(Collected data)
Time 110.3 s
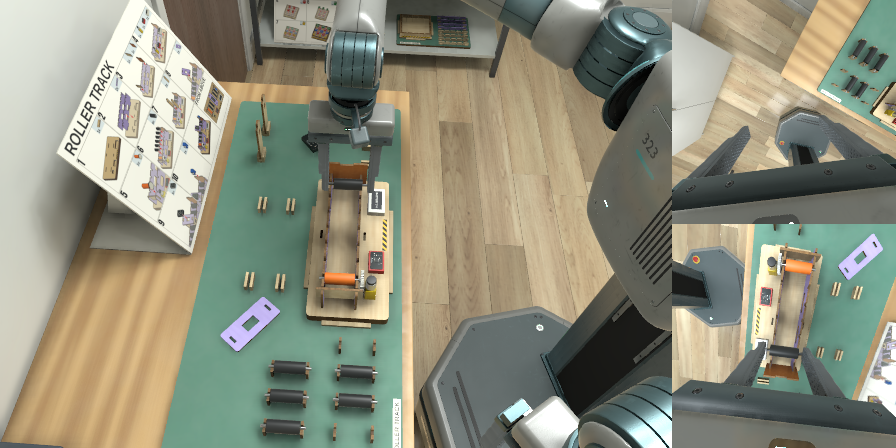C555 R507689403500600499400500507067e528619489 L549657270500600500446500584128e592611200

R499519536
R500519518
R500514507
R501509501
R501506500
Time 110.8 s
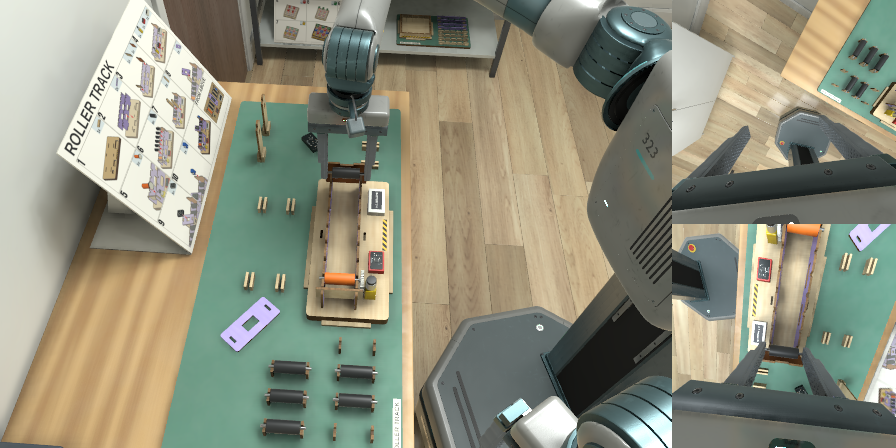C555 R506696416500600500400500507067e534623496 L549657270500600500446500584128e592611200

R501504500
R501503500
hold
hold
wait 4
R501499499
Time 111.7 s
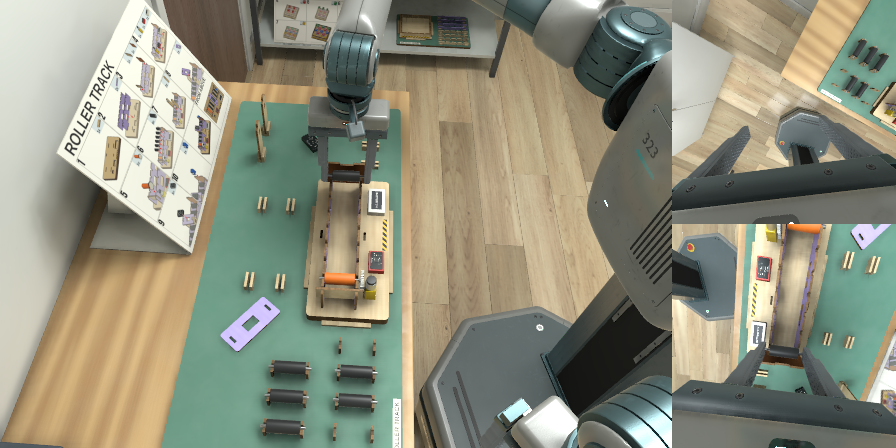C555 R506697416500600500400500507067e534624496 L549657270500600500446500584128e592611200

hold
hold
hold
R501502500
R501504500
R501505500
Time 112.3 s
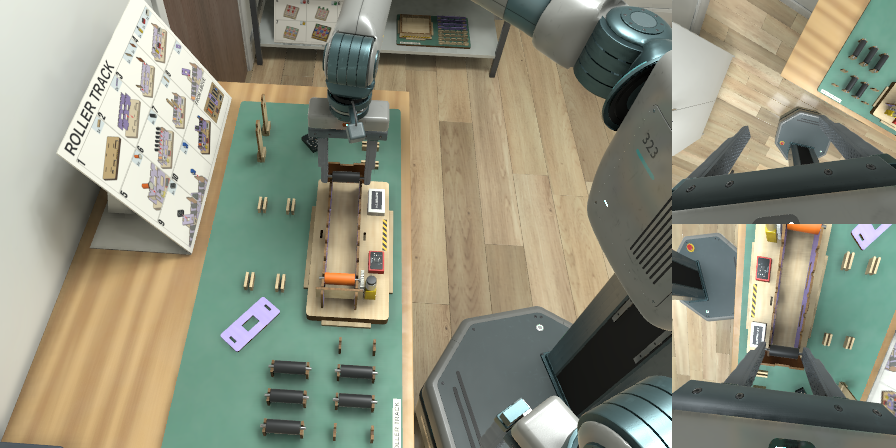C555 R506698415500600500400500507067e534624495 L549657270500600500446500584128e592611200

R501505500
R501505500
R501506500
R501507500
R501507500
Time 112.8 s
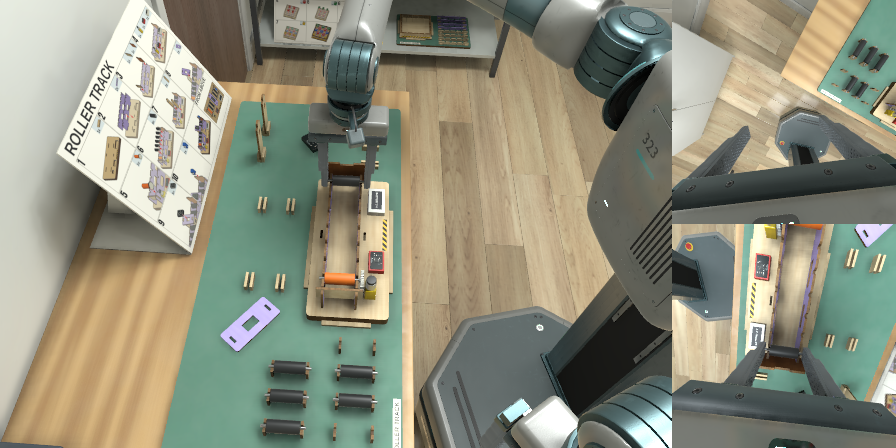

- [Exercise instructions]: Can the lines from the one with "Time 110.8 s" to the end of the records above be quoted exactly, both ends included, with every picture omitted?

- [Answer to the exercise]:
Time 110.8 s
C555 R506696416500600500400500507067e534623496 L549657270500600500446500584128e592611200

R501504500
R501503500
hold
hold
wait 4
R501499499
Time 111.7 s
C555 R506697416500600500400500507067e534624496 L549657270500600500446500584128e592611200

hold
hold
hold
R501502500
R501504500
R501505500
Time 112.3 s
C555 R506698415500600500400500507067e534624495 L549657270500600500446500584128e592611200

R501505500
R501505500
R501506500
R501507500
R501507500
Time 112.8 s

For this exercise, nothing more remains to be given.